09-Apr-14 3:04 PMFor several years, I used Jungle Disk to backup 2 computers, based on the recommendation from your blog. It worked great for a while, and I did do some restores to check it, and those worked fine. But somewhere along the way about a year ago it started doing wonky things. I don't recall specifics, but the cost was starting to creep up, and some stuff wasn't getting backed up. I switched to Crashplan, and I'm totally happy with it.
#5 John Topley said...
11-Apr-14 6:58 AMI used to use CrashPlan but am now a happy Backblaze user. Their client software is much nicer than CrashPlan's.
#6 WD said...
26-Jul-14 1:52 PMI too am a long time Jungledisk user via S3, but my reservations have been growing.
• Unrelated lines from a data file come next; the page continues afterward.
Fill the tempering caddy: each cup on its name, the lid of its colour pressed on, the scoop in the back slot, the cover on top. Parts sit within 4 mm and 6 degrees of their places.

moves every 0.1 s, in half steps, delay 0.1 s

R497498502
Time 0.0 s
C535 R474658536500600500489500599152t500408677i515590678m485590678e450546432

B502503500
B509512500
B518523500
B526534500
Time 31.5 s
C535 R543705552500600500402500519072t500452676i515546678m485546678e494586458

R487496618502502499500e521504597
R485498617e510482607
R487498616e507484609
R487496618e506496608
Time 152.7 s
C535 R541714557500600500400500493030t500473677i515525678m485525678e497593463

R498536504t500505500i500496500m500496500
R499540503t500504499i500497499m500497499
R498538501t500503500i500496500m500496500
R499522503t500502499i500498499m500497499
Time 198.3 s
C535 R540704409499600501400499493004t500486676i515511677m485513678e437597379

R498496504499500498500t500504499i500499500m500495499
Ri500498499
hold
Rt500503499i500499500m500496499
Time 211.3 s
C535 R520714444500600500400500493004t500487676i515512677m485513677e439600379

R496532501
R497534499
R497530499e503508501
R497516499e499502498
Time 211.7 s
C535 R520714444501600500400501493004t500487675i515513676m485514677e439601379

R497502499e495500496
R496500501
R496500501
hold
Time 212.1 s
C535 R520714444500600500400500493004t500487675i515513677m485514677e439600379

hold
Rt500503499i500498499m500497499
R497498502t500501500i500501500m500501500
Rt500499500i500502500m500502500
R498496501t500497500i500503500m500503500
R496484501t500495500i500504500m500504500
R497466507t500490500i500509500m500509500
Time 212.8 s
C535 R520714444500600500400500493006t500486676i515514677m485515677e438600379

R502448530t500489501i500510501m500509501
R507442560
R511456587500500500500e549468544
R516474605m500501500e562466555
Haven't seen any unusual traffic activity...that part has been solid for us, but this issue just won't go away:
www.daemonology.net/.../2011-06-03-inse
They've never had our keys....but this should make any user uncomfortable.
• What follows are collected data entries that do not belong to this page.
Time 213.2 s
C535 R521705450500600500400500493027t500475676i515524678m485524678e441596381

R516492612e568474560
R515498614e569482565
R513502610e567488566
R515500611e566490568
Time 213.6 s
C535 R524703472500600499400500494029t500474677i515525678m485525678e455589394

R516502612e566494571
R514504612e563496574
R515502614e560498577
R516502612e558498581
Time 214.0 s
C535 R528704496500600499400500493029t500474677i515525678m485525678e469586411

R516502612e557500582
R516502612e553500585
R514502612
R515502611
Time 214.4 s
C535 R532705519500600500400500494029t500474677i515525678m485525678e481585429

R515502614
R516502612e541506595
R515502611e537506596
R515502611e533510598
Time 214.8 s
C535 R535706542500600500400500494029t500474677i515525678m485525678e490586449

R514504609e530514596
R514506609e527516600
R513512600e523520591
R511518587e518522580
We still use Jungledisk for near real time backups, but these days ...we're using Amazon Glacier more and more via the FastGlacier client. Not automated, but works very well.
#7 Wes Dunn said...
17-Nov-14 10:21 PMJulian,
I'm a Jungle Disk support tech and also help monitor our social media. I was recently looking back at some old twitter mentions, and I happened across your tweet that linked to this blog post. I can't help but want to try and make this right for you. I understand that you may have very well cut off your Jungle Disk account and may be using another service, but I believe that (if you never got a full explanation) I can help explain and hopefully make this right for you. I realize it may be too little, too late to keep your business, but if you have some time for a phone call this week, please shoot me an email and we can set up a time to talk. I really hope to hear from you.
Thanks, Julian.
#8 Jeremy Gault said...
25-Mar-15 2:46 PMFor what it's worth, the IP address you mentioned (162.209.124.28) belongs to Rackspace. If memory serves me correctly, Rackspace bought Jungle Disk quite some time back. My guess is their servers may have been doing some type of operation(s) on your S3 data. What? I have no idea. But it seems plausible that's what was happening, considering it's a Rackspace IP.
#9 julian m bucknall said...
25-Mar-15 3:21 PMJeremy: Fascinating; I didn't know that. I wonder what was going on -- but not too hard since this was a year ago and I now use CrashPlan instead.